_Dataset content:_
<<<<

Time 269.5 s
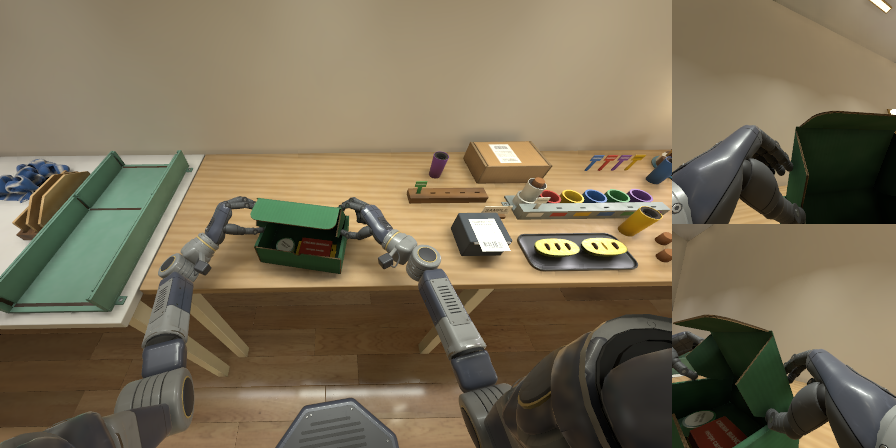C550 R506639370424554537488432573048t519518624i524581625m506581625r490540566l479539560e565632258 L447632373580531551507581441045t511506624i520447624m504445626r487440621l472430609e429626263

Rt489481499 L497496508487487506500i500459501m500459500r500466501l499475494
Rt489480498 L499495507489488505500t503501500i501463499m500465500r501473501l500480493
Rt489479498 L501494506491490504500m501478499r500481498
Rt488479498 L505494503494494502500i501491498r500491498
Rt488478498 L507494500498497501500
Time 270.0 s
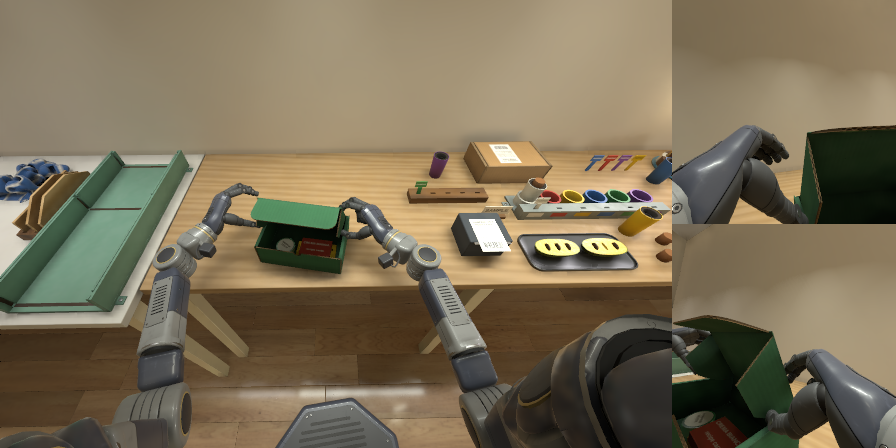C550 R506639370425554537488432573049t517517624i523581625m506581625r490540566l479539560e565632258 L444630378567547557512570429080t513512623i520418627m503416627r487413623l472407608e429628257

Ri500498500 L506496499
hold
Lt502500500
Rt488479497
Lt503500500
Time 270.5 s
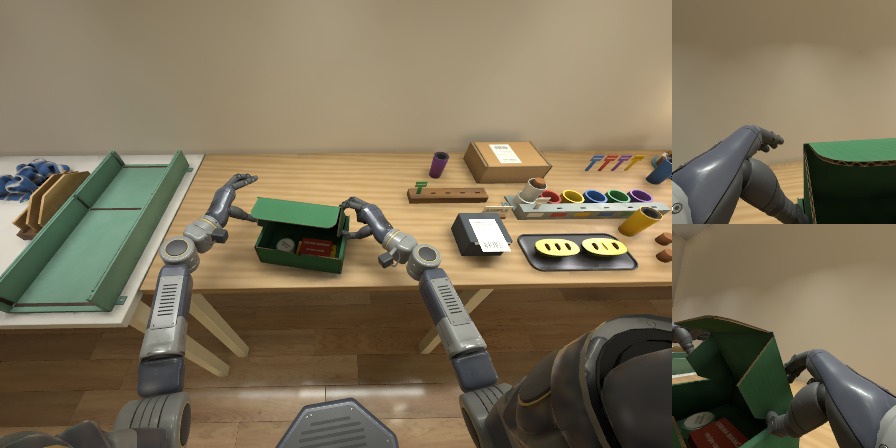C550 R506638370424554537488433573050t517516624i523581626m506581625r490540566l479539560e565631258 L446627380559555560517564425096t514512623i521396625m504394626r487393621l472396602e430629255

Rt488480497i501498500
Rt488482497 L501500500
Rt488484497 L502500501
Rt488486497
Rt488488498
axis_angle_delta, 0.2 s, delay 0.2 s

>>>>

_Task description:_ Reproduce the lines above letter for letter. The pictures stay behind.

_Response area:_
Time 269.5 s
C550 R506639370424554537488432573048t519518624i524581625m506581625r490540566l479539560e565632258 L447632373580531551507581441045t511506624i520447624m504445626r487440621l472430609e429626263

Rt489481499 L497496508487487506500i500459501m500459500r500466501l499475494
Rt489480498 L499495507489488505500t503501500i501463499m500465500r501473501l500480493
Rt489479498 L501494506491490504500m501478499r500481498
Rt488479498 L505494503494494502500i501491498r500491498
Rt488478498 L507494500498497501500
Time 270.0 s
C550 R506639370425554537488432573049t517517624i523581625m506581625r490540566l479539560e565632258 L444630378567547557512570429080t513512623i520418627m503416627r487413623l472407608e429628257

Ri500498500 L506496499
hold
Lt502500500
Rt488479497
Lt503500500
Time 270.5 s
C550 R506638370424554537488433573050t517516624i523581626m506581625r490540566l479539560e565631258 L446627380559555560517564425096t514512623i521396625m504394626r487393621l472396602e430629255

Rt488480497i501498500
Rt488482497 L501500500
Rt488484497 L502500501
Rt488486497
Rt488488498
axis_angle_delta, 0.2 s, delay 0.2 s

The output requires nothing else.